Başörtüsüyle doçent olarak atanan ilk kişi olduğunu ifade eden ve dönemin rektörü Kemal Alemdaroğlu tarafından görevinden alınan Kurtulmuş, "Rektör olduğu ilk gün bir numaralı kararla Nur Serter'i yardımcısı olarak atadı. İki numaralı kararla ise beni açığa aldı" dedi.
 
Üzerinden 15 yıl geçmesine rağmen hala o günlerin izlerini taşıdığını belirten Kurtulmuş, "Akademisyenlik zor bir süreçtir. En zor kısmı da doçentliğe kadar olan süreçtir. Doktora yaparsınız. Doçent olursunuz. Benim profesörlüğüme çok az bir zaman kalmıştı. Ve profesörlüğüme çok az bir zaman kala sadece başörtülü olduğum için kapının önüne koyuldum.
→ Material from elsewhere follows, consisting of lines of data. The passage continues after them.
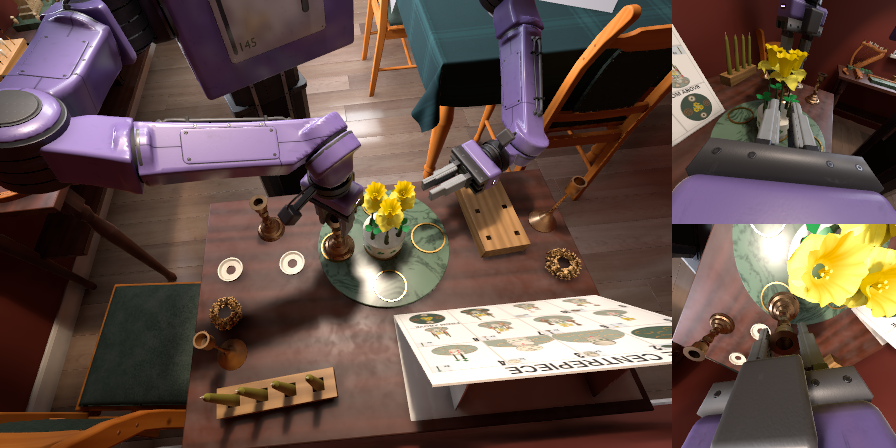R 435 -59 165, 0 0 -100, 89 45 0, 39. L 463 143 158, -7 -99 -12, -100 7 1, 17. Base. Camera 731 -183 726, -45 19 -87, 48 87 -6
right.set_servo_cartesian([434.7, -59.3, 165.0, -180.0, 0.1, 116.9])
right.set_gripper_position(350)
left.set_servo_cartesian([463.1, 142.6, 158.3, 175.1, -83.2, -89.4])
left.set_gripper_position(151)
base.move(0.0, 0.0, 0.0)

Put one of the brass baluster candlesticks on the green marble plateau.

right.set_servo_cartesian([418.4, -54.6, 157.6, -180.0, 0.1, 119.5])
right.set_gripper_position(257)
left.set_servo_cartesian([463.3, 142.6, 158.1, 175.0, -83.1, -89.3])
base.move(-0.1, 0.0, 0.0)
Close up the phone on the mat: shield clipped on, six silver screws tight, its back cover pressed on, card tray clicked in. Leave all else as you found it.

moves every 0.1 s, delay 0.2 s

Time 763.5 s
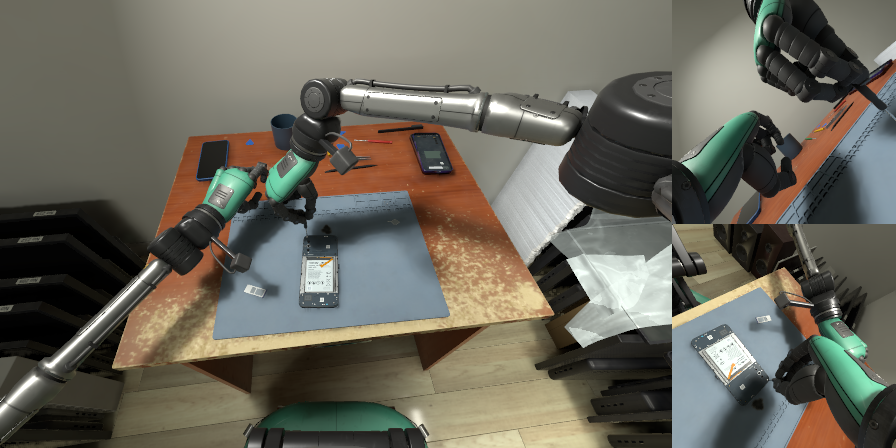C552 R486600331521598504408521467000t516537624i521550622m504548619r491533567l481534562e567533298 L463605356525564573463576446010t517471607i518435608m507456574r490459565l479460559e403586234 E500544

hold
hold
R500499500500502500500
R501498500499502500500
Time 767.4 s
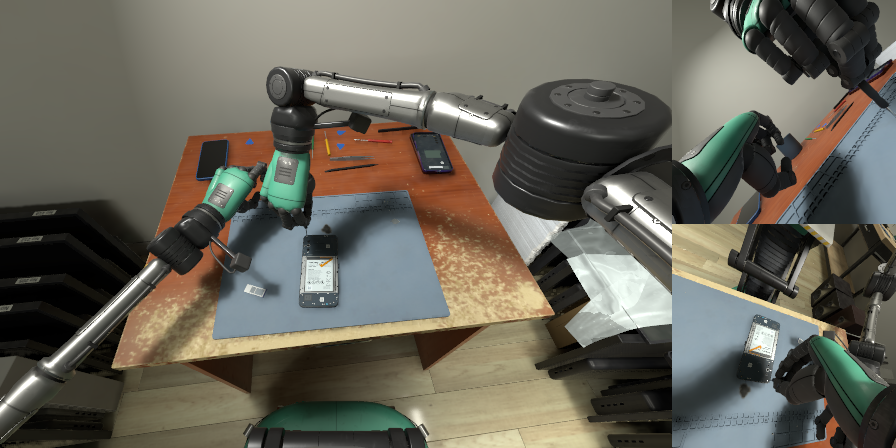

Bu hakikaten çok incitici birşey..." ifadelerini kullandı.
 
Süreç içerisinde pek çok dramların yaşandığını ifade eden Kurtulmuş, dönemin sorgulanması gerektiğinin de altını çizdi.
 
Kurtulmuş ikna odalarında psikolojik baskıya ve tacize maruz kalan başörtülü öğrencilerin yaşadıklarını da şöyle değerlendirdi:
 
Gücü elinde bulunduran insanlar birilerini düşman edip onların ensesinde boza pişirsin diye yaşanmış süreçtir bu süreç. Şimdi doktor olan o kızcağızın sapsarı bir yüzle zangır zangır titrediği anı hâlâ unutamadım. Sadece tabi o kızla sınırlı değildi. Ordan çıkan başörtülülerin çoğu öyleydi. 17-18 yaşında çocuklardı bunlar. Onlardan hakikaten çok büyük bir şey istiyorsunuz. Onlar kendilerini o şekilde rahat hissediyorsa girsinler okula. Onların kimseye bir zararları olmaz.